July 22, 2025
Day 41 - Simulating Real-World ECG Variability Through Noise Augmentation
What I Learned
Today marked a significant step forward in the robustness of our ECG classification project. I dedicated the majority of my time to implementing and testing various forms of synthetic noise to simulate real-world distortions in ECG signals. The goal was to enhance the generalization capabilities of our deep learning models by exposing them to more realistic, imperfect data.
I began by introducing Gaussian noise into the dataset, which mimics the random fluctuations often encountered in sensor readings due to electronic interference or environmental conditions. This type of noise helps the model learn to distinguish between signal and background fluctuations, making it more reliable when deployed in practical settings.

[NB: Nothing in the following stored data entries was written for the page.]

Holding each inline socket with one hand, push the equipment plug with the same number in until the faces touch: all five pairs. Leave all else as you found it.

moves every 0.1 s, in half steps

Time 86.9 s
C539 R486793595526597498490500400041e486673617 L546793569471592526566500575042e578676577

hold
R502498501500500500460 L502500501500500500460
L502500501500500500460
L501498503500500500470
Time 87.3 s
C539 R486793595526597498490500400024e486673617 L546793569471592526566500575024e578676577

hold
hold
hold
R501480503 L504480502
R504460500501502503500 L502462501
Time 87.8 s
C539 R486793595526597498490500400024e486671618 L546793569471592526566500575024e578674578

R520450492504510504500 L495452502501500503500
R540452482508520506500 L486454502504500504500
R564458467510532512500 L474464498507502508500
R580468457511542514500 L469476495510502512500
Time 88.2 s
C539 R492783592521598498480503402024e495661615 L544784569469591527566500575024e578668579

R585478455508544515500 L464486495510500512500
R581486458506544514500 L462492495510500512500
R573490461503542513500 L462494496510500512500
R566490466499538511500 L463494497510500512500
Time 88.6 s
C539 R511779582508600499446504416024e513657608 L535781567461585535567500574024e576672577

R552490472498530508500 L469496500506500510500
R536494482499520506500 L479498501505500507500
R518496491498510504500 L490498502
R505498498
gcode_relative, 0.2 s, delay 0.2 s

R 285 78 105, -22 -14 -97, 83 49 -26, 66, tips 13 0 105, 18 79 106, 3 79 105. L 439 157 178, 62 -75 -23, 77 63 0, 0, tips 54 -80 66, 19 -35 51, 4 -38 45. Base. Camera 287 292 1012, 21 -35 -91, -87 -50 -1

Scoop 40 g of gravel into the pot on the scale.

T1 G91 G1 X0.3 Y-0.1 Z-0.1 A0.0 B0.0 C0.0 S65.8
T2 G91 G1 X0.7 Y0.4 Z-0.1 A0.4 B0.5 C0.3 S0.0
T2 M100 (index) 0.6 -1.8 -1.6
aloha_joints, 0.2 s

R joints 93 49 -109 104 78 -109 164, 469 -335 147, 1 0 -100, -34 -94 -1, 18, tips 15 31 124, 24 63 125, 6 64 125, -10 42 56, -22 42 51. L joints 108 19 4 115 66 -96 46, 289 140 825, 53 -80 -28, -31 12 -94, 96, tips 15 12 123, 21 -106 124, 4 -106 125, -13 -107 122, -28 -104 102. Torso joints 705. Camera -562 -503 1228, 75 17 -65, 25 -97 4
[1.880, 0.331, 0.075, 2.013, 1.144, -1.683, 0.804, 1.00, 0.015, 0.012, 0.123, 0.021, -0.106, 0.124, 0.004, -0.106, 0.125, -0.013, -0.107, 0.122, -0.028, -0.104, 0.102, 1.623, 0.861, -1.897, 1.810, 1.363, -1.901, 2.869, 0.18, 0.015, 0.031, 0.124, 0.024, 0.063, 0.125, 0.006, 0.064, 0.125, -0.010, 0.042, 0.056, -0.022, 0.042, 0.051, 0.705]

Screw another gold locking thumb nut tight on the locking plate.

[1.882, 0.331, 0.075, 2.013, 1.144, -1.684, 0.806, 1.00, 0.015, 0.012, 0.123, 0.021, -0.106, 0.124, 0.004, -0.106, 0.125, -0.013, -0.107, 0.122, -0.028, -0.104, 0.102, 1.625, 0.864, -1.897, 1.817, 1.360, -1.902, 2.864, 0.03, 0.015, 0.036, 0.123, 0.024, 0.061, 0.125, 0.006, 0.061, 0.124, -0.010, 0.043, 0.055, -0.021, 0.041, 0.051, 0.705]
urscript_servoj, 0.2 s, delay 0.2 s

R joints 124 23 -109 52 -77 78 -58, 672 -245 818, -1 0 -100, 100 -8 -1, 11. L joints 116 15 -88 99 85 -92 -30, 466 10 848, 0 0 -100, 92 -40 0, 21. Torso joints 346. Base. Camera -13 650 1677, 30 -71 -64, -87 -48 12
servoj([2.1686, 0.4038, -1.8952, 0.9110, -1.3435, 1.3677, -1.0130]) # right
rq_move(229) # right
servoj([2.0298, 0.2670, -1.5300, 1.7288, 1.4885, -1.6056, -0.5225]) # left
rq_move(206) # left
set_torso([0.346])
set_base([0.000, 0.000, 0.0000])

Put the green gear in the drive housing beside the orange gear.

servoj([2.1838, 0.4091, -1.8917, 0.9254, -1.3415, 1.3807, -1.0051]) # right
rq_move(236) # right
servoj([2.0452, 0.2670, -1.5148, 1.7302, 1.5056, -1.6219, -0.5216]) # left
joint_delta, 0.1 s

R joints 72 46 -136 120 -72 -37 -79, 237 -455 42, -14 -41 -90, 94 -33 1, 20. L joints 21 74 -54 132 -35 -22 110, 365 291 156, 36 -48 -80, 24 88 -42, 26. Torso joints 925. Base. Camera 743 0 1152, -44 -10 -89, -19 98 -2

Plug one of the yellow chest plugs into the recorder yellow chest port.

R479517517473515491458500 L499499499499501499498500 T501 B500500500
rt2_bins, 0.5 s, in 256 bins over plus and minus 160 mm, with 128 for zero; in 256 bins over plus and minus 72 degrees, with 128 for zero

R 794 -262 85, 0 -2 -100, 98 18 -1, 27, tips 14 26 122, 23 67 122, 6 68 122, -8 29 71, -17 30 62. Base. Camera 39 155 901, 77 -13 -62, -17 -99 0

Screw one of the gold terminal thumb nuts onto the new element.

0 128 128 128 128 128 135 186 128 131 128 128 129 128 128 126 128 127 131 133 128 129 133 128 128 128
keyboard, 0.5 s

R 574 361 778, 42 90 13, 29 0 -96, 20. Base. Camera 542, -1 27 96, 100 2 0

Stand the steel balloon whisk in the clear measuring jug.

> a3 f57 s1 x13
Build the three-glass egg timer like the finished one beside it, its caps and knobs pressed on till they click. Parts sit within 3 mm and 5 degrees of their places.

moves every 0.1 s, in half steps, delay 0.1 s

Next, I implemented baseline wander, a common low-frequency distortion typically caused by factors like patient movement or breathing. This artifact can shift the entire signal baseline up or down over time, posing a challenge for accurate detection of cardiac events. By simulating this condition, the model becomes better equipped to ignore irrelevant baseline shifts and focus on the important morphological features of the ECG.
Later in the day, I met with my professor to review the progress and discuss the implications of these noise additions. We examined how noise augmentation can serve as a form of regularization and potentially improve model resilience against unseen data. The meeting also helped clarify our next steps, which include evaluating model performance on noisy versus clean data and determining the best noise combinations for training.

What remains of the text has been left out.